The Seattle-based group has started to widely deploy its in-house “MeshClaw” product in recent weeks, allowing employees to create AI agents that can connect to workplace software and carry out tasks on a user’s behalf, according to three people familiar with the matter.

Some employees said colleagues were using the software to automate additional, unnecessary AI activity to increase their consumption of tokens—units of data processed by models.

They said the move reflected pressure to adopt the technology after Amazon introduced targets for more than 80 percent of developers to use AI each week, and earlier this year began tracking AI token consumption on internal leader boards.

“There is just so much pressure to use these tools,” one Amazon employee told the FT. “Some people are just using MeshClaw to maximize their token usage.”

Amazon has told employees that the AI token statistics would not be used in performance evaluations. But several staff members said they believed managers were monitoring the data.

“Managers are looking at it,” said another current employee. “When they track usage it creates perverse incentives and some people are very competitive about it.”

Silicon Valley groups are pushing to increase adoption of generative AI tools, as companies seek to demonstrate returns on vast spending commitments to AI infrastructure and embed the technology more deeply into day-to-day work.

Amazon this year is expected to spend $200 billion in capital expenditure, the vast majority of which will go toward AI and data center infrastructure.

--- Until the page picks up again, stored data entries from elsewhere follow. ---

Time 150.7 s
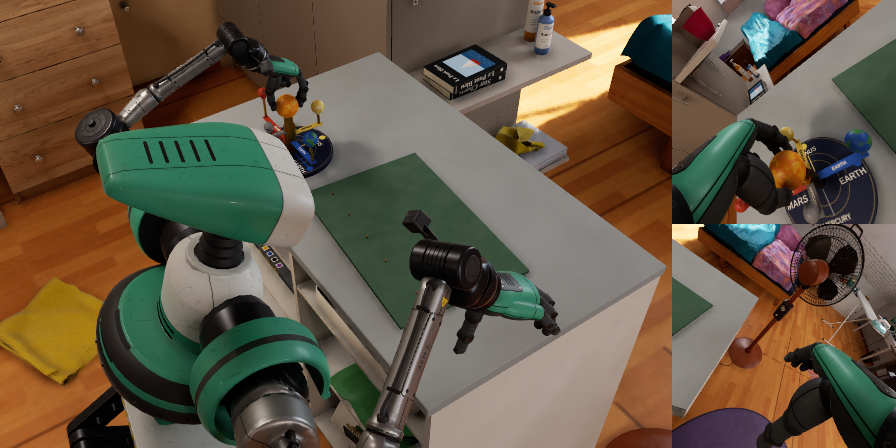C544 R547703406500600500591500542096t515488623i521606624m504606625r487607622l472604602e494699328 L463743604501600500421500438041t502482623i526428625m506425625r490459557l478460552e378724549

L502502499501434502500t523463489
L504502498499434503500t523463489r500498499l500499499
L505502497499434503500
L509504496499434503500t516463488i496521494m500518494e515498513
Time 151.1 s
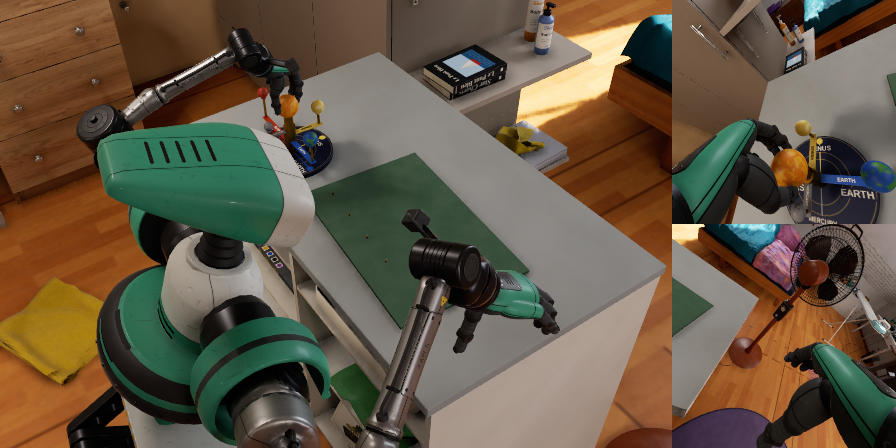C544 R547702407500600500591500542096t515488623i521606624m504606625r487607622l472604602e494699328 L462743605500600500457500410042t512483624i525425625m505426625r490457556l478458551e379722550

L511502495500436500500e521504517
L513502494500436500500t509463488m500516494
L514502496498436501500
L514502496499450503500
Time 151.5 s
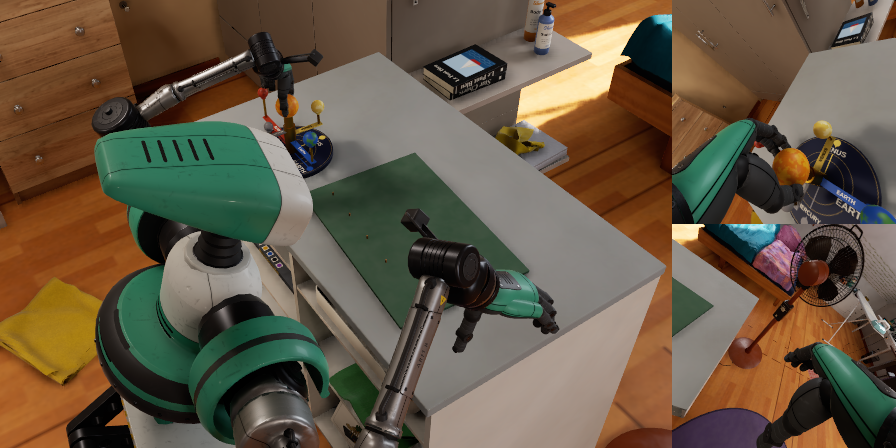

The e-commerce group had posted team-wide statistics on AI usage by its staff, but recently limited access so that only employees themselves and managers can view their stats. Managers are discouraged from using token use to measure performance, according to a person familiar with the matter.

Meta employees have similarly engaged in so-called “tokenmaxxing” to improve their standing on internal leader boards.

The MeshClaw tool that some employees have used to increase their statistics was inspired by OpenClaw, which became a viral sensation in February. OpenClaw allows users to run agents locally on their own hardware, including computers and laptops.

Amazon’s MeshClaw can initiate code deployments, triage emails, and interact with apps such as Slack, according to people familiar with the matter.

The company said in a statement that the tool enabled “thousands of Amazonians to automate repetitive tasks each day” and was one example of the group “empowering teams” to experiment and adopt AI tools.

“We’re committed to the safe, secure, and responsible development and deployment of generative AI for our customers,” it added.

More than three dozen Amazon employees worked on the in-house tool, according to internal documents. One recent memo describing the bot said: “It dreams overnight to consolidate what it learned, monitors your deployments while you’re in meetings, and triages your email before you wake up.”

Multiple Amazon employees said they were concerned about the security risks of an AI tool that was granted permission to act on a user’s behalf. This risks situations where the agent may make errors or undertake unintended actions.

“The default security posture terrifies me,” one employee said. “I’m not about to let it go off and just do its own thing.”